I had a very poor experience of counselling through IAPT around 2013. I had been scheduled 6 sessions, these hour long sessions were so ineffective and pointless I can hardly recall anything that was discussed. I may have missed a couple of sessions due to work, but once the 6 sessions expired, I was discharged even though I may have only seen the counsellor 4 times. All I can recall is going over the initial questionnaire about my mood over the previous week which I had been told to monitor through photocopied pictures and graphs which I was told to keep in a file and bring to each appointment’.

 

 

The above is the anonymous report of a depressed client of mine, who is responding very well to my cbt treatment. Not only is she scathing about her IAPT treatment but also about her treatment from her GP:

‘At its height, I was being prescribed 200mg sertraline, 80mg of propranolol. I went to see my doctor for something routine, when she commented on my ‘low mood’ and suggested increasing my antidepressants. I told her I was already taking the maximum dosage and said I didn’t want to take more prescription medicine. I was already taking 200mg of setraline and 80mg of propranolol at that time. My prescriptions had been increased over a period of time without much investigation.
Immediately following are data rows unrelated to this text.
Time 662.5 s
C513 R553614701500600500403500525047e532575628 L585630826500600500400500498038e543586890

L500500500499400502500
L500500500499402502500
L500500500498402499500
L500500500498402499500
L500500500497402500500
In a short 5-10 minute appointment, my ‘low mood’ was usually commented upon and an increase in antidepressant and/or beta blocker was almost automatically prescribed.
In early 2018, I went to see my doctor and insisted that we work together to reduce my medication as I felt so unwell and was sure that the amount of medication I was taking was actually making me feel worse rather than better’.

There is no substitute for really listening.